Lorne is overflowing with bird-life, hopefully the increase in development and cat numbers won’t change this too much. Even in the last few years the Pied currawongs seem to hang around all year round, bigger and more boisterous, they don’t seem to have had too much effect on the smaller bids — yet. Then down at the river, the ducks are in a perpetual state of feeding frenzy, stuffed to immobility on bread from the tourists. We’re just as guilty, putting out seed for the parrots and the odd bit of bacon rind for the kookaburras…

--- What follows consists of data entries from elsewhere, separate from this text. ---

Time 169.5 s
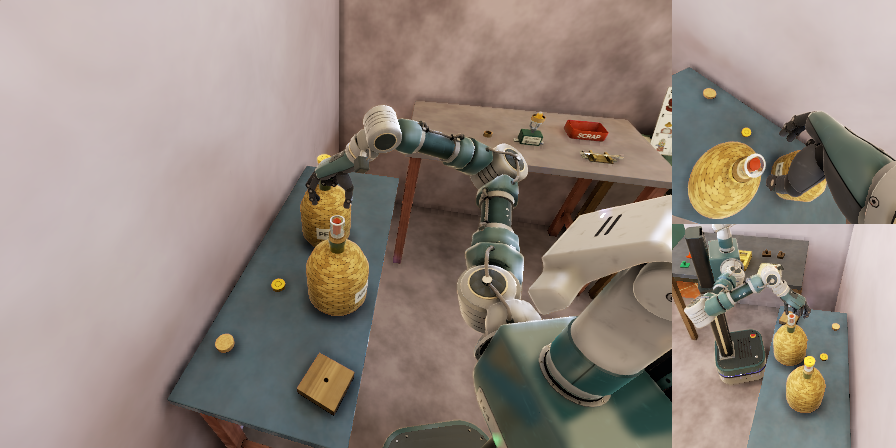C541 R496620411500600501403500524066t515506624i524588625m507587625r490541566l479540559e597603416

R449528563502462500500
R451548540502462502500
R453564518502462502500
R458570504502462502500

From breakfast to lunch time I think we counted thirty different species, the first five in under a minute just by looking out the window. King parrots, a Gang-gang cockatoo, a currawong chasing a family of blue wrens, a pair of Eastern spinebills chasing each other through the wattle branches. Thornbills picking up insects, Red wattlebirds and New Holland honeyeaters poking into the grevillea flowers.
Walking down to the beach there’s the ubiquitous magpie and raven, Black duck and Wood duck in the river, a Pied cormorant perched above it and a pair of White-faced herons asleep on the bank. Sulphur-crested cockatoos and Galahs over the scrub, Pacific gulls, Little terns, Masked lapwings and another cormorant out at the pier. “Gerroff ya stoopid duck,” yells the fisherman — somewhat ignorantly — as the cormorant steals his bait for the second time. Common starlings, sparrows, Indian mynas and swallows all hopping or flitting around as we have a coffee.
A Black cormorant, a Laughing kookaburra, then out on a bike ride later in the day there are three Pied oyster-catchers flying over the rockpools, Goldfinches near the pub, Pied mudlarks on the lawns. Enough! I don’t think I got to thirty, but I probably missed some.